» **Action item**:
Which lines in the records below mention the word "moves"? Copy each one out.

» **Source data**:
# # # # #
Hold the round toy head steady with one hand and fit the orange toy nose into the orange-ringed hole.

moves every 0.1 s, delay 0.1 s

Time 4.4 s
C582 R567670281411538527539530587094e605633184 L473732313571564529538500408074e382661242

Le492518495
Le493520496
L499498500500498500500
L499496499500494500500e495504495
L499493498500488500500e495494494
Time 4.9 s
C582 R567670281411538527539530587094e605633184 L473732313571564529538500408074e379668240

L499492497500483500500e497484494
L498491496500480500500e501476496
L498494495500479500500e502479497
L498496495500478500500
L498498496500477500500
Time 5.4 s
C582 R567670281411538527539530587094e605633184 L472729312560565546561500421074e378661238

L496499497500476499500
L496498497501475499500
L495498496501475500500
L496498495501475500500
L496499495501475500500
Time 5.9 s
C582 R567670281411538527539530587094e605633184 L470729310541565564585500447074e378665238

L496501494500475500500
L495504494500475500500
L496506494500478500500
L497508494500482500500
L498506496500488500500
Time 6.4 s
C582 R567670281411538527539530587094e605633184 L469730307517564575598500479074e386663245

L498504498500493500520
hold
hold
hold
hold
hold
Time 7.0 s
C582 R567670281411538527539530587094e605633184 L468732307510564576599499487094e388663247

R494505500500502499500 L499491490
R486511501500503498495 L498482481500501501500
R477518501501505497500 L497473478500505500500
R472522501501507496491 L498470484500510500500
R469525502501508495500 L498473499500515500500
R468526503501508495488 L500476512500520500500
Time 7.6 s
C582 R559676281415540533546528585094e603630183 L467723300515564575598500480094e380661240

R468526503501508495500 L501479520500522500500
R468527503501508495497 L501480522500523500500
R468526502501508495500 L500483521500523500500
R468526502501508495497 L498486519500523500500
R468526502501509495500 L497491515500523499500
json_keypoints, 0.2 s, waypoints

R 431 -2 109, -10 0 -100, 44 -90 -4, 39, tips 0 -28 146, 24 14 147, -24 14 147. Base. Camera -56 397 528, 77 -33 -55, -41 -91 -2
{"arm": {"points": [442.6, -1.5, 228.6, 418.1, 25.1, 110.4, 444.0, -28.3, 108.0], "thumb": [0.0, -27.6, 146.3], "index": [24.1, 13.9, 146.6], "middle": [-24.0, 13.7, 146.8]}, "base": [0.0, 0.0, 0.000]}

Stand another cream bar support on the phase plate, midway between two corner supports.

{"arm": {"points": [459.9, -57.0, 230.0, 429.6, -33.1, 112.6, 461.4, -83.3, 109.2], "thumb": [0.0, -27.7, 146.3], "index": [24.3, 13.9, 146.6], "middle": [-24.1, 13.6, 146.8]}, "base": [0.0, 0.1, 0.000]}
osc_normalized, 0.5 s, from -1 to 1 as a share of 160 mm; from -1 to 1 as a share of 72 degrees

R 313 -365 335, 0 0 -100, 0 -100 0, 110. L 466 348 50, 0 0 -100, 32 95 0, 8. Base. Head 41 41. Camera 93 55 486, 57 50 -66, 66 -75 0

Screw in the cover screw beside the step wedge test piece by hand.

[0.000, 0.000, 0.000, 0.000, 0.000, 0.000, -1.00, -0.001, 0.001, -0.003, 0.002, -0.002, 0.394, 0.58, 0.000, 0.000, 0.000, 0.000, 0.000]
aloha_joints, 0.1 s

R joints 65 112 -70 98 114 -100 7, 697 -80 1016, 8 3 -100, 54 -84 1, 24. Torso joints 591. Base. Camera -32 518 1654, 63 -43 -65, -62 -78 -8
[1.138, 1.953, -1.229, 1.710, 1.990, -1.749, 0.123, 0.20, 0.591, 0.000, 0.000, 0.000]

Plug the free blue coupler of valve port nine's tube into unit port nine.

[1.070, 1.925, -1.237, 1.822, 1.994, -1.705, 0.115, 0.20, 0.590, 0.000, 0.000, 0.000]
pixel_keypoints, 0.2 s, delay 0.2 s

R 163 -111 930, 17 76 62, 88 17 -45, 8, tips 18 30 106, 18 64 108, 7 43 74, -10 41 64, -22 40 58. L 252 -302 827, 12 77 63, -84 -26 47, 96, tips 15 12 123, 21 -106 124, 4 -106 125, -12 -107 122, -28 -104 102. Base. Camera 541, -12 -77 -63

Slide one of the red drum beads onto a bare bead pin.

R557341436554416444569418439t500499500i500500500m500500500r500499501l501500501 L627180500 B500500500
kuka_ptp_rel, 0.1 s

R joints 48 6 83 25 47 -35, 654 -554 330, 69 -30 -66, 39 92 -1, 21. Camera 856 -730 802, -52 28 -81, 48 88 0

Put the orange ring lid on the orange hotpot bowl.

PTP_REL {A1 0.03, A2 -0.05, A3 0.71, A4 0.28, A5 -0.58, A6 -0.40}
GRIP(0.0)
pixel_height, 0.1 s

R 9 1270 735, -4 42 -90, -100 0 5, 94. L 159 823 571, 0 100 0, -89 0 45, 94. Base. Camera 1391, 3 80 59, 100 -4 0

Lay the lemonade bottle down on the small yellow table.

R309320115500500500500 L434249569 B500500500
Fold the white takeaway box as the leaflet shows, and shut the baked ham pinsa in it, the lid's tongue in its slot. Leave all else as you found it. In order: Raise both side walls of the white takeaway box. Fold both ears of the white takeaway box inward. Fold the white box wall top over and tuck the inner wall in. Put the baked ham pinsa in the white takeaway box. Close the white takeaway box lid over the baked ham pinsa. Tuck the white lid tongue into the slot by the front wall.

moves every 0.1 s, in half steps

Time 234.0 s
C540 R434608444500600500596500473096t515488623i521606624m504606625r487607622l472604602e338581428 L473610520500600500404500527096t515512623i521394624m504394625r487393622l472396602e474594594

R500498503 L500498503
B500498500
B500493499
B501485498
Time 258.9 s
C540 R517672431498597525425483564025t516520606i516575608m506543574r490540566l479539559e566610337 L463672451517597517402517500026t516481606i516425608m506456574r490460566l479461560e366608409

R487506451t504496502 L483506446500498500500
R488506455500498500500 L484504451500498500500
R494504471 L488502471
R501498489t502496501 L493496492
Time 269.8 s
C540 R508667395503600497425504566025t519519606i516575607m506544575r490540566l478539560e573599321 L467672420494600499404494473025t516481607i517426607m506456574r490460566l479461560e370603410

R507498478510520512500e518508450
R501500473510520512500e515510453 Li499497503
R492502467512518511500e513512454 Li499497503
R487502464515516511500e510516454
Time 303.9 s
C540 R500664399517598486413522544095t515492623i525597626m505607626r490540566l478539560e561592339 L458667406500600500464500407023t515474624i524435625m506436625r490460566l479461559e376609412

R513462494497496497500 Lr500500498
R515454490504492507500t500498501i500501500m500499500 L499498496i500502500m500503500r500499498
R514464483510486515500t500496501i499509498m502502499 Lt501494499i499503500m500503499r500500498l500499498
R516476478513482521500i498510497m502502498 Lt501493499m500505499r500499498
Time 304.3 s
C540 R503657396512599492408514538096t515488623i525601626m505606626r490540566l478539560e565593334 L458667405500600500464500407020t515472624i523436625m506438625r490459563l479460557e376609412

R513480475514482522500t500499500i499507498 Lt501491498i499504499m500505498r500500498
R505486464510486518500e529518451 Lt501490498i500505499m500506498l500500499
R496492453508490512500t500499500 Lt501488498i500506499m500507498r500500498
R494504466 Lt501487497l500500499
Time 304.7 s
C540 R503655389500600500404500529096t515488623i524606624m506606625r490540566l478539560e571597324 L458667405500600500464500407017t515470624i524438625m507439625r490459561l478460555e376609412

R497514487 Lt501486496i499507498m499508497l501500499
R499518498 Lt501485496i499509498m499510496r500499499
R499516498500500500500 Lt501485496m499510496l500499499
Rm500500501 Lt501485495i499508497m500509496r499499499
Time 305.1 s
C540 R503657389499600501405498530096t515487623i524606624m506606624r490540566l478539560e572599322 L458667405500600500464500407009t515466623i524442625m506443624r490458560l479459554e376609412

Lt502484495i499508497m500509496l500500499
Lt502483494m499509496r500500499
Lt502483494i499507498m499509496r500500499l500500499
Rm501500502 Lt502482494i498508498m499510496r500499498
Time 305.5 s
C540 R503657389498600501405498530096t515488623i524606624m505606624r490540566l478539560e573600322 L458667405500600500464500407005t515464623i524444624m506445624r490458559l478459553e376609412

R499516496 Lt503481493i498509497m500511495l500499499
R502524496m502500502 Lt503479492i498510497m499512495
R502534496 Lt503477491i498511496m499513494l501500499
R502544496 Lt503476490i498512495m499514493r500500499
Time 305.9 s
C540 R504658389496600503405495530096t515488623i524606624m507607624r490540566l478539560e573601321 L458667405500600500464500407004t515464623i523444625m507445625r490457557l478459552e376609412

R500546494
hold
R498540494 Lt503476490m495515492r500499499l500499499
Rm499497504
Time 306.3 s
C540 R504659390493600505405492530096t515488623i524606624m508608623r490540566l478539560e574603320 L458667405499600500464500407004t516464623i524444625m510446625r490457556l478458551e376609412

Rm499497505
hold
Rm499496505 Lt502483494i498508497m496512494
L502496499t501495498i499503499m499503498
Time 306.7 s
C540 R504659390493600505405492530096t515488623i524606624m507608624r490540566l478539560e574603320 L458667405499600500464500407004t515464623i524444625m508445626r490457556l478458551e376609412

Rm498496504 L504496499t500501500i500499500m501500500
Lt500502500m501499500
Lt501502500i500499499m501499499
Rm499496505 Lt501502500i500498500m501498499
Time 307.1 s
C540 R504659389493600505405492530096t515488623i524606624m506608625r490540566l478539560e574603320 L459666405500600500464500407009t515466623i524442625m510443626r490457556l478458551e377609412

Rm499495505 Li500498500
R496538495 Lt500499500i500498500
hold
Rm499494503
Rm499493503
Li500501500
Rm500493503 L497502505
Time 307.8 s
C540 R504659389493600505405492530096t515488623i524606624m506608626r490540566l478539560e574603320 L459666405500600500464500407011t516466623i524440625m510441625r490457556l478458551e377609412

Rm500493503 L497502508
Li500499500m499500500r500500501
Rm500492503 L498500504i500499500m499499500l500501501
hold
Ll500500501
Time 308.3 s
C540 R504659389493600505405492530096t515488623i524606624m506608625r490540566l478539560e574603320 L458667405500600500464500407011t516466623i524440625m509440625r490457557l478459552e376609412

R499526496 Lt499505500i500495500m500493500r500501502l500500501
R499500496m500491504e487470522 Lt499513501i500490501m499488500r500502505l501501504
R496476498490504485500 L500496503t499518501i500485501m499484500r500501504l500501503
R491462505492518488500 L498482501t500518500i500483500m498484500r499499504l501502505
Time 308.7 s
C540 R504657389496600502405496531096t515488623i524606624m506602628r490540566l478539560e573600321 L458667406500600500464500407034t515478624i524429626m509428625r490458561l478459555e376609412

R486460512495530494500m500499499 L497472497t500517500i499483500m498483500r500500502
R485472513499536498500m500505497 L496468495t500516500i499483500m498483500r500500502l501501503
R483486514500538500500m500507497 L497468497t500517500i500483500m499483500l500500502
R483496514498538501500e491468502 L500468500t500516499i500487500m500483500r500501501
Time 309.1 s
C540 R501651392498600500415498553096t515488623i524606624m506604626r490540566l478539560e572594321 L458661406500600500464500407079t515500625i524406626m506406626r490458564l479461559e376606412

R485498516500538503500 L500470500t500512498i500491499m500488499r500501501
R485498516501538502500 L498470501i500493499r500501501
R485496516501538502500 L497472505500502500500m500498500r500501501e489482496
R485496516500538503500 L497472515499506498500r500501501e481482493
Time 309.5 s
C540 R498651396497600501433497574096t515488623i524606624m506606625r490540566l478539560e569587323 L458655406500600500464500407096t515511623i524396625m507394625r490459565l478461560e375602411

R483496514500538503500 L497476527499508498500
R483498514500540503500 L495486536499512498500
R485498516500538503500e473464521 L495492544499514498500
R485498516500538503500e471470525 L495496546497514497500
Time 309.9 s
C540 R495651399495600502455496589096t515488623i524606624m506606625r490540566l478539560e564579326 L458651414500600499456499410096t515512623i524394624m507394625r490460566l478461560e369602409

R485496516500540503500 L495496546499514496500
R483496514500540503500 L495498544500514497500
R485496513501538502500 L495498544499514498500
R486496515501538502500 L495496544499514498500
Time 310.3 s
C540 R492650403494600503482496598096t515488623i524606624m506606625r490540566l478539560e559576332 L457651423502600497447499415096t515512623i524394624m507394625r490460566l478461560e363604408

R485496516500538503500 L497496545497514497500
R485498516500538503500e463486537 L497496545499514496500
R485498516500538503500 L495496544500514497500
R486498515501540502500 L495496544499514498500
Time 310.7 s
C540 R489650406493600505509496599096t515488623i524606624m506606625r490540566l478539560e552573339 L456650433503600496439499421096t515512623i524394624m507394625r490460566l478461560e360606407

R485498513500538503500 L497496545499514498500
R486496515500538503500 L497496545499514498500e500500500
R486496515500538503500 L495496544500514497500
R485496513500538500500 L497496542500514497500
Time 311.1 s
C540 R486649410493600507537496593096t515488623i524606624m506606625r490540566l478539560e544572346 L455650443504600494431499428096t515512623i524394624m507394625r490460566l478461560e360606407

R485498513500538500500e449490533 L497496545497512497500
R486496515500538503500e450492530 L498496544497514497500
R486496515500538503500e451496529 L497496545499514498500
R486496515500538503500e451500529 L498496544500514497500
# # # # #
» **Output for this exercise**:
moves every 0.1 s, delay 0.1 s
moves every 0.1 s, in half steps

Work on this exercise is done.